We reached the Kavkazskaya station. The train was destroyed by bombs. We climbed onto some open flatcar. Where we were going we had no idea. We knew one thing: we were going away from the front line. From the battles. It poured rain. Mama covered me with herself. At the Baladzhary station near Baku we got off wet and black from the engine smoke. And hungry. Before the war we had lived modestly, very modestly. We didn’t have nice things that we could take to the market to exchange or sell. Mama only had her passport with her. We sat at the train station and didn’t know what to decide. Where to go. A soldier walked by, not even a soldier—a very little soldier, dark, with a sack on his shoulders, and carrying a mess tin. You could see he had just been taken into the army and was going to the front. He stopped near us. I clung to mama. He asked, “Where are you going, woman?”
Mama said, “I don’t know. We’re being evacuated.”
He spoke Russian, but with a heavy accent.
“Don’t be afraid of us, go to our
And he told us his address. We had nowhere to write it down, so we memorized it: Musa Musaev, village of Kum, Evlakh station, Kakh district. I’ve remembered the address all my life, though we didn’t go there. We were taken by a single woman who lived in a makeshift plywood hut, which had room only for a bed and a small bedside table. We slept on the floor sideways with our legs under the bed.
We were lucky to meet nice people…
I’ll never forget how an officer came up to mama. They talked, and he told her that his whole family had been killed in Krasnodar, and that he was going to the front. His comrades shouted, called him to the train, and he stood there and couldn’t leave us.
“I see that you’re in distress. Allow me to leave you my army certificate. I have no one else left,” he said suddenly.
Mama wept. But I understood it all in my own way. I started yelling at him.
“There’s war…Your whole family got killed. You should go to the front and take revenge on the fascists, but you fall in love with my mama. Shame on you!”

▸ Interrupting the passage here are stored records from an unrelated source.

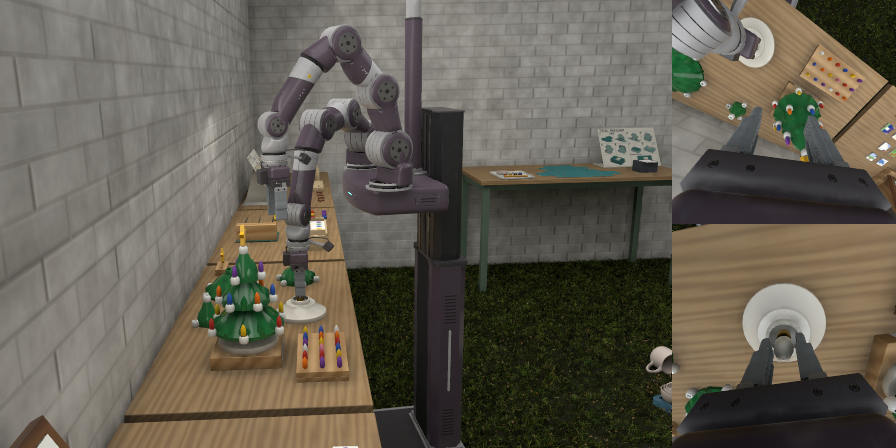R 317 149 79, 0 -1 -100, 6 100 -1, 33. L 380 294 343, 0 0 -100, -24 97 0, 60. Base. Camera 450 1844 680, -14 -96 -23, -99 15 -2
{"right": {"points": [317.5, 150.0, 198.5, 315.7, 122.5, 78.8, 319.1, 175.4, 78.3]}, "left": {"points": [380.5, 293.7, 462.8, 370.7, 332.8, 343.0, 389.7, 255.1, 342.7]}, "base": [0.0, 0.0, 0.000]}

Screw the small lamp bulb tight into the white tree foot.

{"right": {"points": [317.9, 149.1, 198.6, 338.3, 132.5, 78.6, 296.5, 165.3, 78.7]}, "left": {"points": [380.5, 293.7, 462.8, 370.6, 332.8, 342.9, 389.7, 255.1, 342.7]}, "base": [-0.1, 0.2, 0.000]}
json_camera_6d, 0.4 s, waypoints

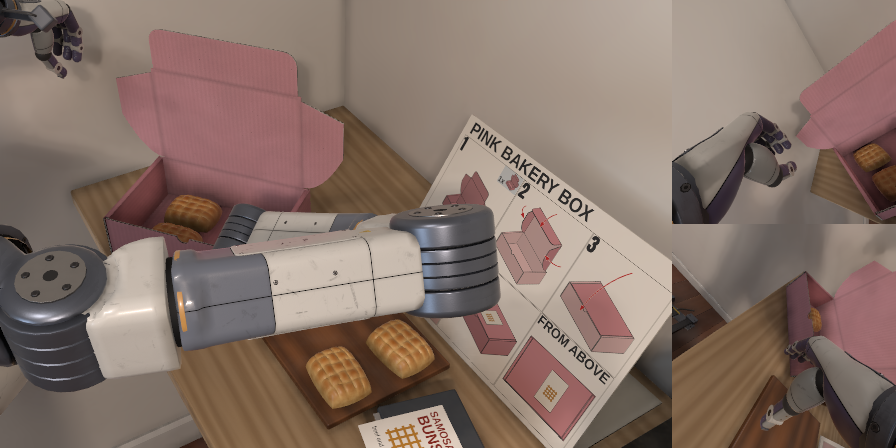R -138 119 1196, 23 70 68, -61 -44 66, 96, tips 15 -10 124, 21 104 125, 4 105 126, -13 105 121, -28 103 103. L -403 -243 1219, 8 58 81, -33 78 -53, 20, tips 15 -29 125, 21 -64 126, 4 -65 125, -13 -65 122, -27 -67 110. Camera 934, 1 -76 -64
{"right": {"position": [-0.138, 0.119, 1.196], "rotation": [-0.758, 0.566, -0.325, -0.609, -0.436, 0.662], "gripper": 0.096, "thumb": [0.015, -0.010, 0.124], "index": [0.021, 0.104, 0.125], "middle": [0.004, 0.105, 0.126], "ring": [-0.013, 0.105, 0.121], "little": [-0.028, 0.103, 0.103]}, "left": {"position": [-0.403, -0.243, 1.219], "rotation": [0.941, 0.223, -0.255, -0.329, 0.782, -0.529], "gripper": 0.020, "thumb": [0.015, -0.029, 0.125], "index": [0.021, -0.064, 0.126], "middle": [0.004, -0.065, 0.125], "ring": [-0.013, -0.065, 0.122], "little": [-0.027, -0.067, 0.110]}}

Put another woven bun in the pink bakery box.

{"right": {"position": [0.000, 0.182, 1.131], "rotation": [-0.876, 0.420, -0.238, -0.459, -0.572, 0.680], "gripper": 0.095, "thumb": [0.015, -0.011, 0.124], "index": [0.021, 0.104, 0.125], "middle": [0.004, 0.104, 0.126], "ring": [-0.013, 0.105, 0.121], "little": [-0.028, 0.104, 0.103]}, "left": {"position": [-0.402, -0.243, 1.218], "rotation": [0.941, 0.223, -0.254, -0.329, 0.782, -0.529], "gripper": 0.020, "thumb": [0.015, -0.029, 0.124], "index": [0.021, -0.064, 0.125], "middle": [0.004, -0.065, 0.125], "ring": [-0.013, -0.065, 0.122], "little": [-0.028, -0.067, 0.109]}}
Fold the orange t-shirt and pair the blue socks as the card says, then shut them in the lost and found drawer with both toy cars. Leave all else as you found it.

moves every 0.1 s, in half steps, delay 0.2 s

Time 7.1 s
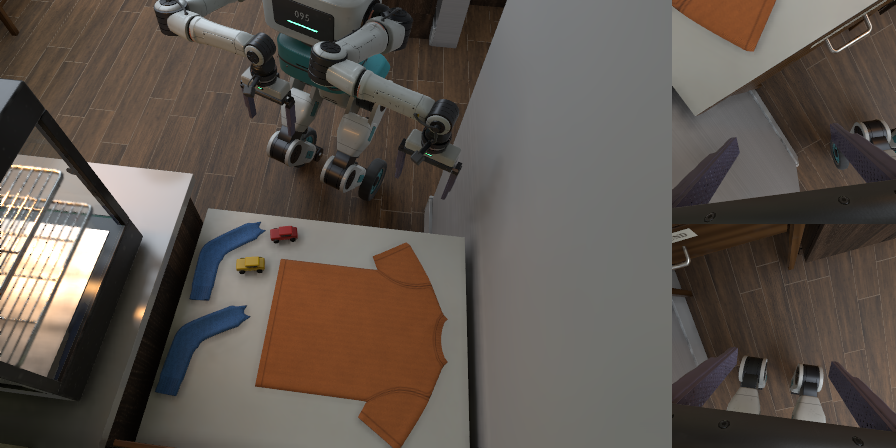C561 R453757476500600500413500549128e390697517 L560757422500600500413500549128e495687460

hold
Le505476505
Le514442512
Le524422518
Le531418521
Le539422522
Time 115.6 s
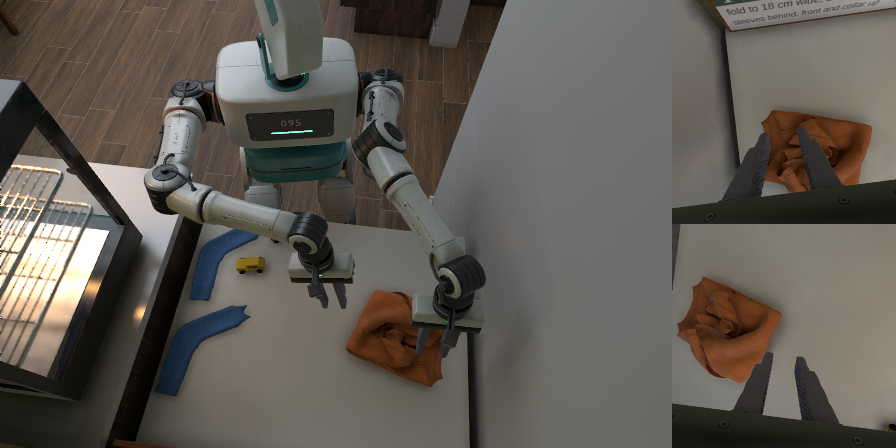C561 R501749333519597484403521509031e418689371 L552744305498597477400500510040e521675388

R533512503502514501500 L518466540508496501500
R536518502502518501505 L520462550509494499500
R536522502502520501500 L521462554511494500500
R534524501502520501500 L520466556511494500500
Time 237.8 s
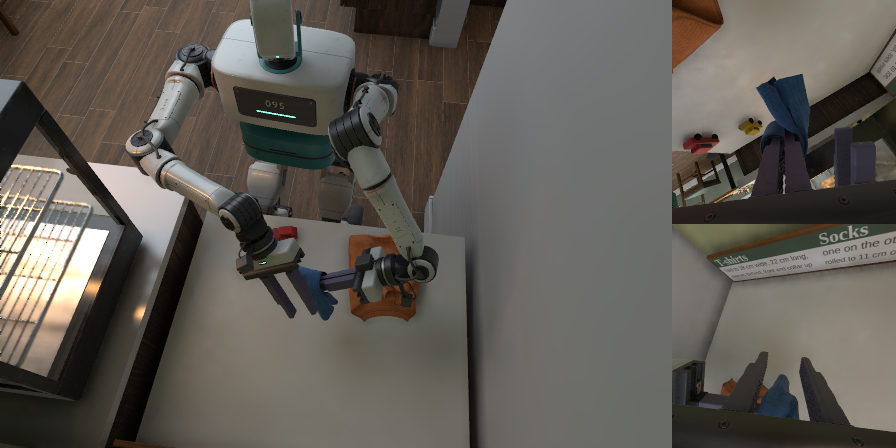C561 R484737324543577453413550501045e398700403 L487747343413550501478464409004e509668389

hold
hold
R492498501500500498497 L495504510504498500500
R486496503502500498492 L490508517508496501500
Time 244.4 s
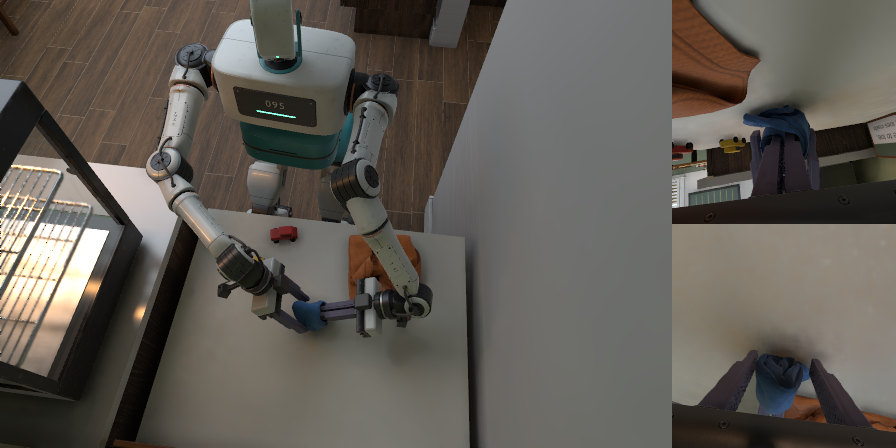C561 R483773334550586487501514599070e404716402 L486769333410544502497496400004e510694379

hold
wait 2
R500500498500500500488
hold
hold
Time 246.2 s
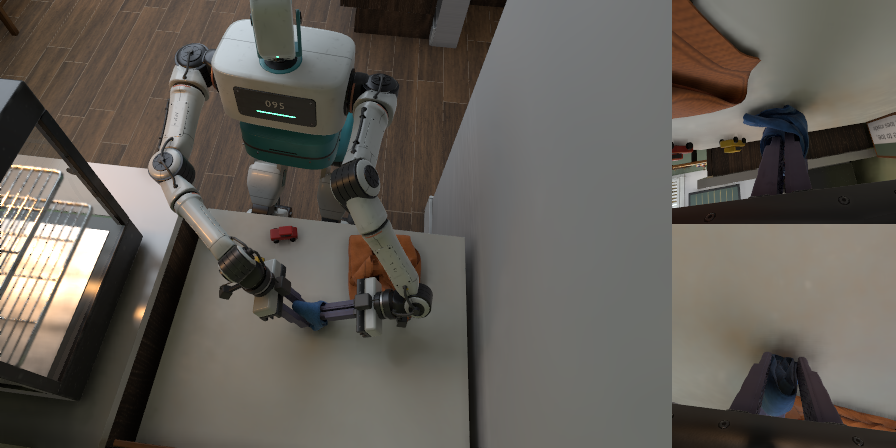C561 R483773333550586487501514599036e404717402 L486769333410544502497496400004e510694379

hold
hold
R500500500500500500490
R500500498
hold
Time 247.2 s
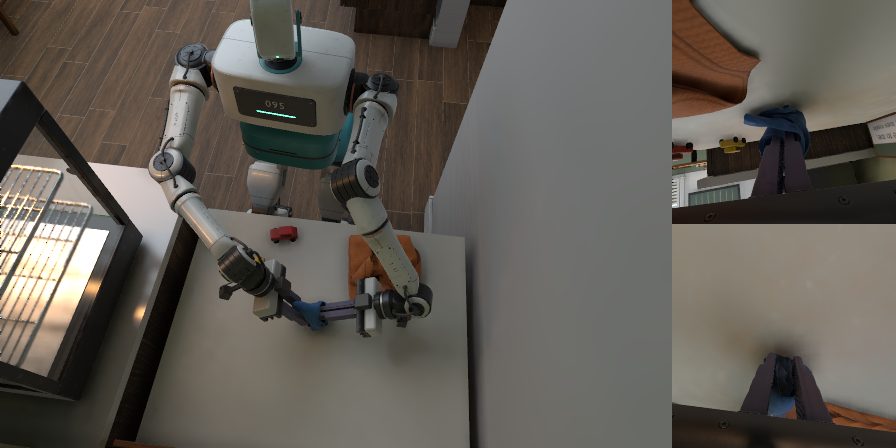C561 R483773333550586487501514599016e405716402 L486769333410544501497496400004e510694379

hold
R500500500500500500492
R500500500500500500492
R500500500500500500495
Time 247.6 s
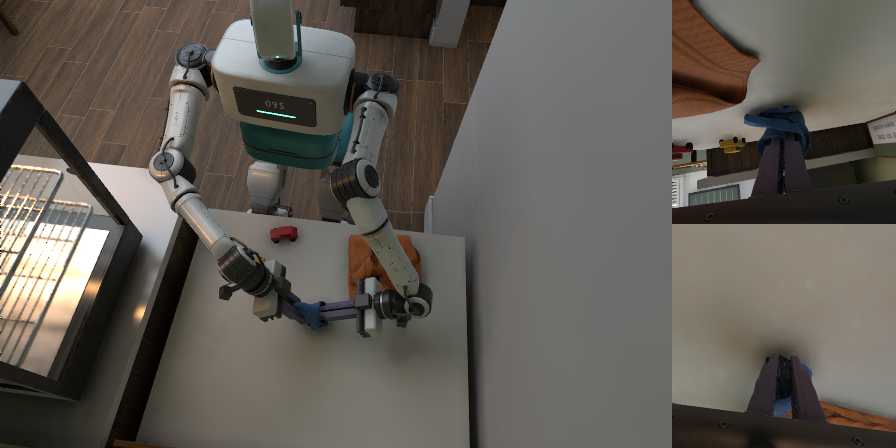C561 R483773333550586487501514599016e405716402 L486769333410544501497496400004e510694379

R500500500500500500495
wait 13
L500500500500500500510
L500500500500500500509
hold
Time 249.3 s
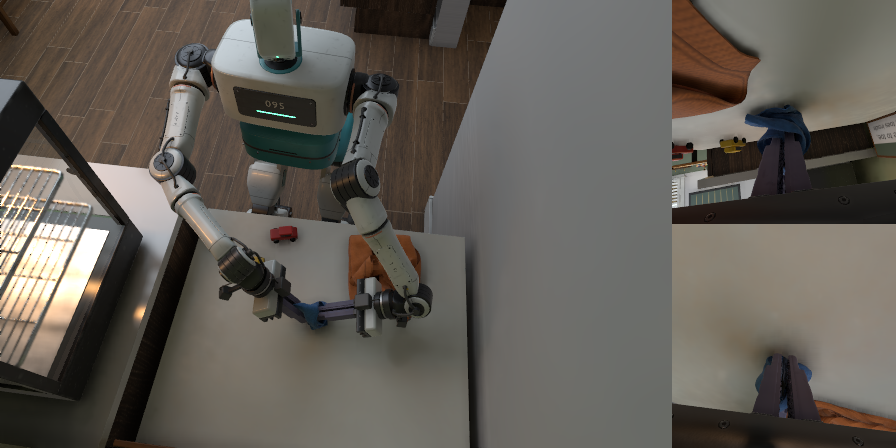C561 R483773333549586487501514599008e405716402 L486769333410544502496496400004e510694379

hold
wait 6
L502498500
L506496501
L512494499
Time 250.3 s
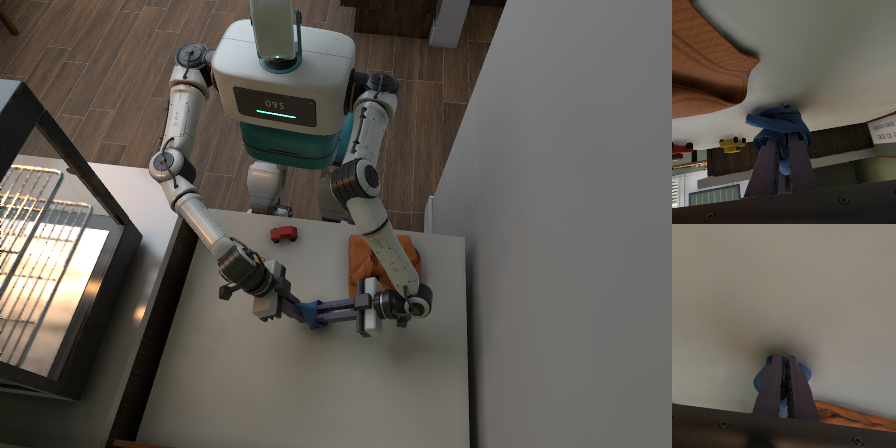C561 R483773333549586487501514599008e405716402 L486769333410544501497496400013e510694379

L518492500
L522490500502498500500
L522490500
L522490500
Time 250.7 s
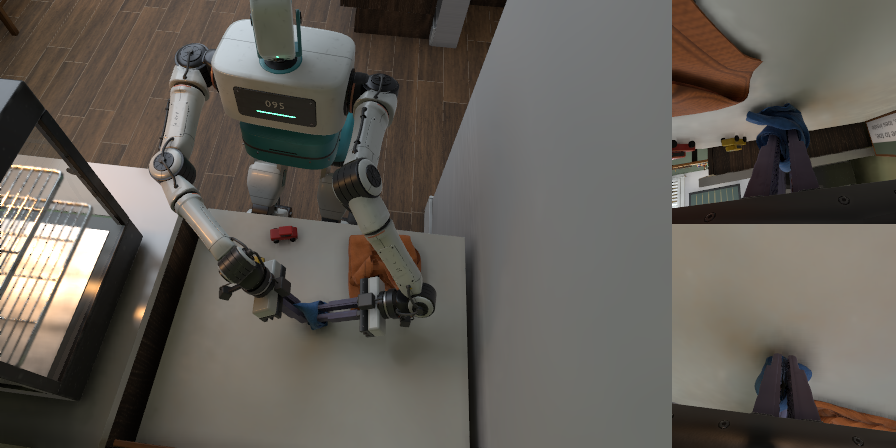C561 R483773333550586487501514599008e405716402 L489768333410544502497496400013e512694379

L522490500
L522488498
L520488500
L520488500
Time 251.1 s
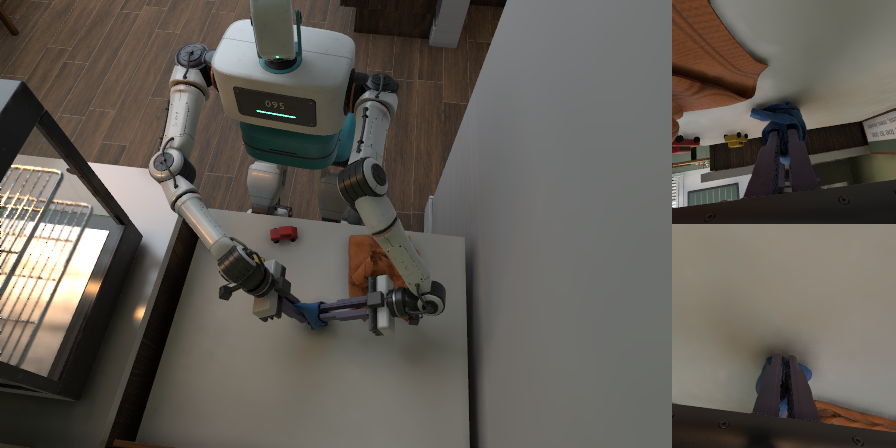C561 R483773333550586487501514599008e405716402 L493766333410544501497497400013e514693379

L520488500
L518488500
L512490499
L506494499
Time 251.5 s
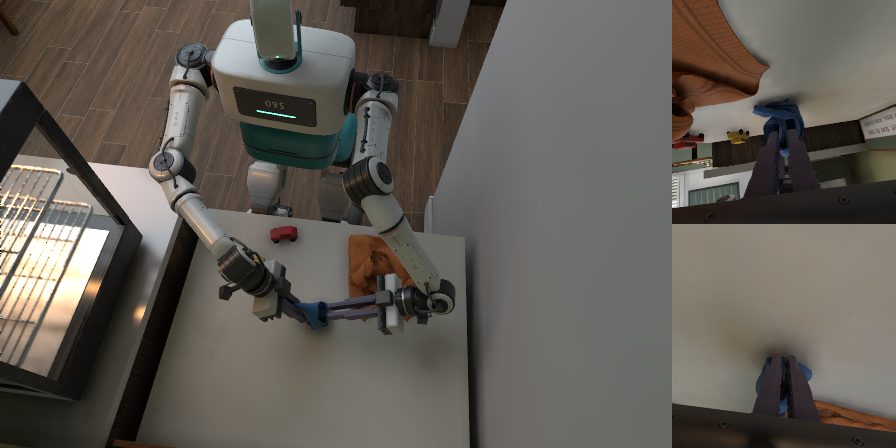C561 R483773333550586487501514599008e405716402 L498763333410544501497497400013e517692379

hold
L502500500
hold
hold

He and my mother stand there, and they both have tears in their eyes, and I can’t understand how my good mama can talk with such a bad man: he doesn’t want to go to the front; he talks about love, but there can be love only in peacetime. Why did I decide that he was talking about love? He only mentioned his army certificate…
I also want to tell about Tashkent…Tashkent was my war. We lived in the dormitory of the factory where mama worked. It was in the center of the city, in the former club. Family people lived in the vestibule and the auditorium, and the “bachelors” lived on the stage—they were called “bachelors,” but in fact they were workers whose families had been evacuated elsewhere. Mama and I were placed in a corner of the auditorium.
We were given coupons for thirty pounds of potatoes. Mama worked in the factory from morning till night, and I had to go and get these potatoes. I spent half a day waiting in a line, and then dragged the sack on the ground for four or five blocks, because I couldn’t lift it. Children weren’t allowed on public transportation, because there was flu going around and they had announced a quarantine. Just then…No matter how I begged, they wouldn’t allow me on a bus. When I only had to cross the street to get to our dormitory, I ran out of strength, fell on the sack, and burst into sobs. Some strangers helped me: they brought me and the potatoes to the dormitory. I can still feel that weight. Each of those blocks…I couldn’t abandon those potatoes, they were our salvation. I’d have died before abandoning them. Mama used to come back from work hungry, blue.
We were starving, and mama became as skinny as I was. The thought that I had to help somehow never left me. Once we had nothing to eat at all, and I decided to sell our only flannel blanket and buy some bread with the money. Children weren’t allowed to sell things, and I was taken to the children’s room at the police station. I sat there until they informed mama at the factory. When her shift was over, mama came to get me, but meanwhile I cried my eyes out from shame and from thinking that mama was hungry and there wasn’t a crust of bread at home. Mama had bronchial asthma; during the night she coughed terribly and couldn’t breathe. She had to swallow at least a little something to feel better. I always hid a bit of bread for her under the pillow. I would already be asleep, but even so I would remember that I had bread under the pillow, and I wanted terribly to eat it.